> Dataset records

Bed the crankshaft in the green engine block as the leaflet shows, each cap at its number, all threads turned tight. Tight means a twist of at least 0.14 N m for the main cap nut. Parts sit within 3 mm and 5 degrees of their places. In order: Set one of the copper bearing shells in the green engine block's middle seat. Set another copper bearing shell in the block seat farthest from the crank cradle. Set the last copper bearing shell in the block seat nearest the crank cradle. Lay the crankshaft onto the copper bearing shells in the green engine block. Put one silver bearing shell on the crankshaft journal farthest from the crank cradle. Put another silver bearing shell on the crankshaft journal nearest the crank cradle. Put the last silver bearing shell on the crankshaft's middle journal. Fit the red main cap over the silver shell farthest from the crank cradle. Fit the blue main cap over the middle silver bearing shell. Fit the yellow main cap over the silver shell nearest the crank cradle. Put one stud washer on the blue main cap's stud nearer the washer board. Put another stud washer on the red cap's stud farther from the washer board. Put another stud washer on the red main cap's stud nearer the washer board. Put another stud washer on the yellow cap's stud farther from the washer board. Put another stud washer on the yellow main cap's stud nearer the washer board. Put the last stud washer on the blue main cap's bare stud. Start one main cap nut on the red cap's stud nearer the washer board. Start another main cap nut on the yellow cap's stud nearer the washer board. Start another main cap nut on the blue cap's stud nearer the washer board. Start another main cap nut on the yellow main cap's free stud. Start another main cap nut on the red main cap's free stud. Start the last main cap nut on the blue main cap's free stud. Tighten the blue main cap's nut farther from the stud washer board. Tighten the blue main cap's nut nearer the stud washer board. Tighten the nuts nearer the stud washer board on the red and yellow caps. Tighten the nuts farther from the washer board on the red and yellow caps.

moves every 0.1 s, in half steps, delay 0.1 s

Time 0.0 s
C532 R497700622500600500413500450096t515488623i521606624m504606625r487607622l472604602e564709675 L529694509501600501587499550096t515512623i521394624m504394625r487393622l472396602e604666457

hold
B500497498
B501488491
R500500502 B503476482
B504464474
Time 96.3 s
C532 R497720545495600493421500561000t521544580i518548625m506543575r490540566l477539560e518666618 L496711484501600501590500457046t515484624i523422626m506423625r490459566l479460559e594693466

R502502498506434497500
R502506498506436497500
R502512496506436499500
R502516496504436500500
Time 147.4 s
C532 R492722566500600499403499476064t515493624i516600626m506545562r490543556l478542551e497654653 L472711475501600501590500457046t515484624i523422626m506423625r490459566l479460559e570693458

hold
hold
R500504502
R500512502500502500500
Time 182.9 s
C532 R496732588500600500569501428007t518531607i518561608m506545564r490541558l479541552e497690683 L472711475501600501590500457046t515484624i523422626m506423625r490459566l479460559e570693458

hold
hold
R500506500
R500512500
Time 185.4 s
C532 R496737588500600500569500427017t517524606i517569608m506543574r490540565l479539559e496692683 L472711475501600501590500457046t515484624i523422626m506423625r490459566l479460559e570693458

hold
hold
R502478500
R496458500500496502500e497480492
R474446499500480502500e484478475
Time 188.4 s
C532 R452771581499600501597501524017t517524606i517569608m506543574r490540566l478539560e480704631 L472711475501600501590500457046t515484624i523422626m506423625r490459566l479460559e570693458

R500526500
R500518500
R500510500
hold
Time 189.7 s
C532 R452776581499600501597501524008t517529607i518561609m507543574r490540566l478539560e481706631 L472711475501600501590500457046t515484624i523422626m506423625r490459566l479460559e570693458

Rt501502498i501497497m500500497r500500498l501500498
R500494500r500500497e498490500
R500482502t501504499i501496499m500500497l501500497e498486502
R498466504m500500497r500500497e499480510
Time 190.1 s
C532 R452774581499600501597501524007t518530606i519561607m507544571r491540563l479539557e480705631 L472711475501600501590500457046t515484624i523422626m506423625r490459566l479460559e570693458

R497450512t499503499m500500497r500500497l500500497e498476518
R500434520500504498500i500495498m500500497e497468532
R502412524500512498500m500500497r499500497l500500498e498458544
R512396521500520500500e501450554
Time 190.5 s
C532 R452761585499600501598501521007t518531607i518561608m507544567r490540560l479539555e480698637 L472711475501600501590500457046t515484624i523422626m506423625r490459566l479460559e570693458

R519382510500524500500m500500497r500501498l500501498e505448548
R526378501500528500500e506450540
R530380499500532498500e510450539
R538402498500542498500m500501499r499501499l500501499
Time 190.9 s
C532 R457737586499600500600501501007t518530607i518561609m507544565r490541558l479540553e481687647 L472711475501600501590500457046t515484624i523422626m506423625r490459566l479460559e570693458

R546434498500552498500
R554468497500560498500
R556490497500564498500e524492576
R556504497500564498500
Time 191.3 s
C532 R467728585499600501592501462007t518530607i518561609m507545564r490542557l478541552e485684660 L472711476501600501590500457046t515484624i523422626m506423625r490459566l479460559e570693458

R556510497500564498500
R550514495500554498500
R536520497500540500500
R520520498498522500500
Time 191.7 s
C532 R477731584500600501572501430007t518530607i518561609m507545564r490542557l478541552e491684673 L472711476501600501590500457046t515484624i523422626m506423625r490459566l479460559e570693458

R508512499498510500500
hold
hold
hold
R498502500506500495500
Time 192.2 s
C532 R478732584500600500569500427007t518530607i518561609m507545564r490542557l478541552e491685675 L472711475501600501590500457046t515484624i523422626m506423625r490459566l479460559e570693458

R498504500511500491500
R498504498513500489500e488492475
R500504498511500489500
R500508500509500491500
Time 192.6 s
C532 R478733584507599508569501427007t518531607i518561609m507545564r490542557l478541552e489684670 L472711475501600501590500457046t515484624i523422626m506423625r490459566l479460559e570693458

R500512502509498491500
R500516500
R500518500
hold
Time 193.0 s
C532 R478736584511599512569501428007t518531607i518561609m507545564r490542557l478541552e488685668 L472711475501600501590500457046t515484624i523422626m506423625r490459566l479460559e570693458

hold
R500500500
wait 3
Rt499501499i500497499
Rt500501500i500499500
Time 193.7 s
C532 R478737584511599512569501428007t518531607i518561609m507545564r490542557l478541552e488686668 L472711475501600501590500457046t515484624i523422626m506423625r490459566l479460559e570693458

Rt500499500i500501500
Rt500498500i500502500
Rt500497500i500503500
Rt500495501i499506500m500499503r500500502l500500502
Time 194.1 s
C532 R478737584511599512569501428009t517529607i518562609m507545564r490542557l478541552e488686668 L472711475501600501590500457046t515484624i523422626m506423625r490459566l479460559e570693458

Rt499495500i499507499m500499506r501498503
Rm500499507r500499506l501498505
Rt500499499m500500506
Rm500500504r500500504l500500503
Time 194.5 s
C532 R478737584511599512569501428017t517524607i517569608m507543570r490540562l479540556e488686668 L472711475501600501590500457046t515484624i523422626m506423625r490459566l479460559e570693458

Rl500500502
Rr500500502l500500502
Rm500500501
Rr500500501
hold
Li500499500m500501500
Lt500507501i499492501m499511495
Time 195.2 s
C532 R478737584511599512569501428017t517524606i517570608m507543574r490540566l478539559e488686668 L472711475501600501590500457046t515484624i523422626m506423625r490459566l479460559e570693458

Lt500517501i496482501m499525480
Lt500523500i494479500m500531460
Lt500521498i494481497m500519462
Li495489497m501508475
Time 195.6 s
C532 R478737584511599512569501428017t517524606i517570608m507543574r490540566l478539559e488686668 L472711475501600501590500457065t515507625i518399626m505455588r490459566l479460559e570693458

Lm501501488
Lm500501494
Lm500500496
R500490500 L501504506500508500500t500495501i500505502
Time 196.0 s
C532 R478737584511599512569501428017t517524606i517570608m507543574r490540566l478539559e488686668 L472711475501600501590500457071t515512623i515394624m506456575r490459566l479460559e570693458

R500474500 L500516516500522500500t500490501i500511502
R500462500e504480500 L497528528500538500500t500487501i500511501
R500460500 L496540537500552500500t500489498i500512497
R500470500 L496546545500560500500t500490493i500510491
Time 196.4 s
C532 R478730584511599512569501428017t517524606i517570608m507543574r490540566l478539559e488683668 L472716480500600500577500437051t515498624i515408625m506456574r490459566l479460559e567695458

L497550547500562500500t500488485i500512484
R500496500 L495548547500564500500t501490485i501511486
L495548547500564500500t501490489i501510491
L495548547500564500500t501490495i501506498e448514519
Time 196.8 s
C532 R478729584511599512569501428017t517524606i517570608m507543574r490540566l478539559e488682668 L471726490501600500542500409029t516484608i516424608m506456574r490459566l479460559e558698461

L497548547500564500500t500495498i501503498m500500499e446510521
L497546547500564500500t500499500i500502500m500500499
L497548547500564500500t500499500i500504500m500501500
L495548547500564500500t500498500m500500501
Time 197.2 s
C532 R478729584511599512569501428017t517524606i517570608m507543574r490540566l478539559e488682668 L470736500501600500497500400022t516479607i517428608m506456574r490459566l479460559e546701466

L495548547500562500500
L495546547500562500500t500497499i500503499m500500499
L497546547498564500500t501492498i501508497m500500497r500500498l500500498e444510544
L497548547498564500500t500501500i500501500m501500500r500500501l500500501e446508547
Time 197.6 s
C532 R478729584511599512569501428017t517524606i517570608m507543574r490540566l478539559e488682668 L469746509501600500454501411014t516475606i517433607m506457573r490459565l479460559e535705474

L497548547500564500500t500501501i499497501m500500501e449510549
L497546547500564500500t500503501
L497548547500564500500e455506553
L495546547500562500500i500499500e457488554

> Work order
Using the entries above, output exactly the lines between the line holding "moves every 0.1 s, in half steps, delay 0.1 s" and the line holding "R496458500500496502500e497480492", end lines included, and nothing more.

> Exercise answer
moves every 0.1 s, in half steps, delay 0.1 s

Time 0.0 s
C532 R497700622500600500413500450096t515488623i521606624m504606625r487607622l472604602e564709675 L529694509501600501587499550096t515512623i521394624m504394625r487393622l472396602e604666457

hold
B500497498
B501488491
R500500502 B503476482
B504464474
Time 96.3 s
C532 R497720545495600493421500561000t521544580i518548625m506543575r490540566l477539560e518666618 L496711484501600501590500457046t515484624i523422626m506423625r490459566l479460559e594693466

R502502498506434497500
R502506498506436497500
R502512496506436499500
R502516496504436500500
Time 147.4 s
C532 R492722566500600499403499476064t515493624i516600626m506545562r490543556l478542551e497654653 L472711475501600501590500457046t515484624i523422626m506423625r490459566l479460559e570693458

hold
hold
R500504502
R500512502500502500500
Time 182.9 s
C532 R496732588500600500569501428007t518531607i518561608m506545564r490541558l479541552e497690683 L472711475501600501590500457046t515484624i523422626m506423625r490459566l479460559e570693458

hold
hold
R500506500
R500512500
Time 185.4 s
C532 R496737588500600500569500427017t517524606i517569608m506543574r490540565l479539559e496692683 L472711475501600501590500457046t515484624i523422626m506423625r490459566l479460559e570693458

hold
hold
R502478500
R496458500500496502500e497480492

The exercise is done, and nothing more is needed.